- Differential diagnosis: superior vena cava syndrome

= Pemberton's sign =

The Pemberton's sign is a physical examination tool used to demonstrate the presence of latent pressure in the thoracic inlet. The sign is named after Hugh Pemberton, who characterized it in 1946.

The Pemberton maneuver is achieved by having the patient elevate both arms (usually 180 degrees anterior flexion at the shoulder) until the forearms touch the sides of the face. A positive Pemberton's sign is marked by the presence of facial congestion and cyanosis, as well as respiratory distress after approximately one minute.

==Causes==
A positive Pemberton's sign is indicative of superior vena cava syndrome (SVC), commonly the result of a mass in the mediastinum.
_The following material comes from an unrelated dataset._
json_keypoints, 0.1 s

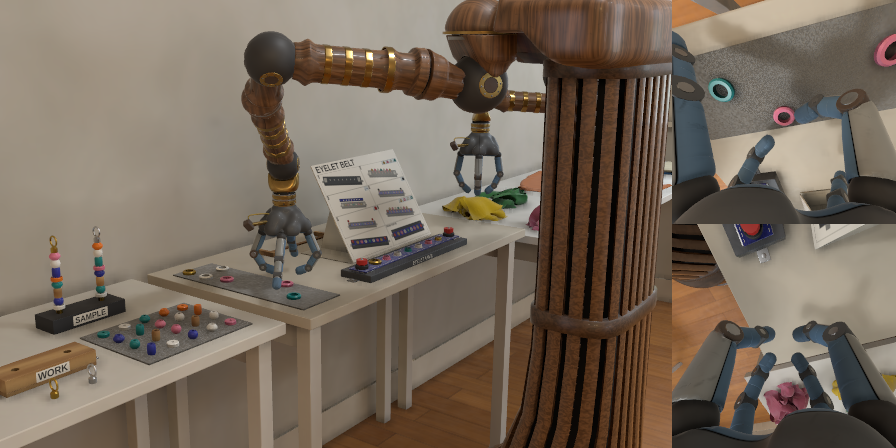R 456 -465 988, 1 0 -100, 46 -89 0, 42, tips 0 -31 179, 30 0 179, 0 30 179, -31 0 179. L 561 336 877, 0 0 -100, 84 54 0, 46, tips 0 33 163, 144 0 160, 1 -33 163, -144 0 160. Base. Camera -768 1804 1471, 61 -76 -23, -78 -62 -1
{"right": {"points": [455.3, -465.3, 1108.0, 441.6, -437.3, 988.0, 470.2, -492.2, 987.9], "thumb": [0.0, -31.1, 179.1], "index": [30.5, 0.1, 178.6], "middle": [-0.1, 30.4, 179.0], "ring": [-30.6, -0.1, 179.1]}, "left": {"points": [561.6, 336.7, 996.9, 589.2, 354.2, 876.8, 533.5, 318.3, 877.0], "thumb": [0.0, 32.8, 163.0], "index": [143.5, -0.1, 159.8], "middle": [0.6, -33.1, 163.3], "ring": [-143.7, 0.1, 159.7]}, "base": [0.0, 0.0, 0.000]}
Although the sign is most commonly described in patients with substernal goiters where the goiter "corks off" the thoracic inlet, the maneuver is potentially useful in any patient with adenopathy, tumor, or fibrosis involving the mediastinum. SVC syndrome has been observed as a result of diffuse mediastinal lymphadenopathy of various pathologies such as cystic fibrosis and Castleman’s disease. Park et al. reported enlarged cervical lymph nodes associated with hemophagocytic lymphohistiocytosis as the cause of internal jugular vein compression, which presented clinically similar to SVC syndrome.